China is as aware as ever of language and its use; he writes for the writer in us all, those who are fascinated with words and how they fit together, and how sometimes they themelves are in conflict. This fascination manifests in the complete absence of the word “and,” replaced throughout the novel with the reflection of the shape of the railsea in “&,” doubling back and crossing itself endlessly, and the different clatternames that describe the motions of the trains across that vast and endless network of rails and junctions, but here China extends his observation to the nature of storytelling itself.

“People have wanted to narrate since first we banged rocks together & wondered about fire. There’ll be tellings as long as there are any of us here, until the stars disappear one by one like turned-out lights. Some such stories are themselves about the telling of others.” And here Miéville has done that, telling a story partially modelled on Herman Melville’s Moby Dick amongst others, but equally also about the people who tell the story that is the story about Moby Dick, and as I tell you this now, another story is born, like the layers of salvage and arche-salvage that lie across the railsea.

China MievilleUnfortunately, for a novel about transport and travel, of seeking destinations and destinies, the novel at times lacks direction, an impression not aided when one character suggests to another they “Do please expedite this journey relevance-ward.” The narrative sometimes steps outside to view itself as its own reader, but the asides are there because they can be rather than as an imperative within the narrative, and while some chapters are explicitly flagged as red lights or junctions, they never divert the course as comprehensively or satisfyingly as they should do, coming across as an affectation before moving back onto more conventional rails.
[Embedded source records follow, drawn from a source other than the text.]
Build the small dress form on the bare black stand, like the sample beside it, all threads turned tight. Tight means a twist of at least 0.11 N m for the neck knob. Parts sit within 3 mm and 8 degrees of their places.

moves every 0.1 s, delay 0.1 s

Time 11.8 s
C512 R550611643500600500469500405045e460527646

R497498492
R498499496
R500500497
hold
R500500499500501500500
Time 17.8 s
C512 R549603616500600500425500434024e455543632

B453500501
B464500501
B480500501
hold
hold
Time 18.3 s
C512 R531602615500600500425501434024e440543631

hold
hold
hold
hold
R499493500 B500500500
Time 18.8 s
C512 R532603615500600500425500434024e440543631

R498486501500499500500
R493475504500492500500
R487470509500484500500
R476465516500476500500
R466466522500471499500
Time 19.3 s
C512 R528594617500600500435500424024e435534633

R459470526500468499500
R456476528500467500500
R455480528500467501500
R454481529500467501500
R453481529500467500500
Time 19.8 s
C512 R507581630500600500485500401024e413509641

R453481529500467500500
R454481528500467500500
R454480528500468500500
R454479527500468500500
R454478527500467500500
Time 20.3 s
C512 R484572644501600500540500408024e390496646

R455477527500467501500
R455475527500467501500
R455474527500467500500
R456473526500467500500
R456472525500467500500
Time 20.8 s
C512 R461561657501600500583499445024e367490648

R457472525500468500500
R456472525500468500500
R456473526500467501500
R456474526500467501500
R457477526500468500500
There are moments of excitement and fear, the wreckers and the darkened trap of their siding, the passage through the bridgeknot, and rather than dissipating tension with his diversion, China uses them to build up to it, for we know what is coming, and they are only a means of delaying the inevitable, as the characters themselves might wish, as when Sham is ambushed on the streets of Manihiki: “Fights are much taxonomised. They have been subject over centuries to a complex, exhaustive categoric imperative. Humans like nothing more than to pigeonhole the events & phenomena that punctuate their lives.”

The novel never comes off the rails, but nor does it ever feel like it is setting its own direction; like Un Lun Dun, his previous novel aimed at a younger readership, we are participatory in events that unfold around us with little drive from our narrator, Sham; while the story would perhaps have unfolded differently without his input, it never becomes monumental, he never becomes as important to the reader as he does to his crewmates. There are hints of a much larger world beyond the words, of which this is just a segment, but the events here just seem to happen without the broader picture being addressed.

Those familiar with China’s work will note that familiar themes beyond class and industry are present; his fascination with insectoid lifeforms is briefly visited, and Sham’s concept of a serving robot made of scrap is a presursor of the Construct Council of New Crobuzon, the arch made of washing machines follows the architectural style of Un Lun Dun. While Railsea is a book about a place and a way of life with event rather than strong plot, that should be no surprise when Embassytown had even less occurence. It does not approach China’s best works, but it is always a pleasure to read his words, his ability to capture in a phrase the horror and the grotesque beauty of even the strangest moments: “In the moonlight, everything looked splashed with tar: in the trainlights, the black turned to the red of the blood it was.”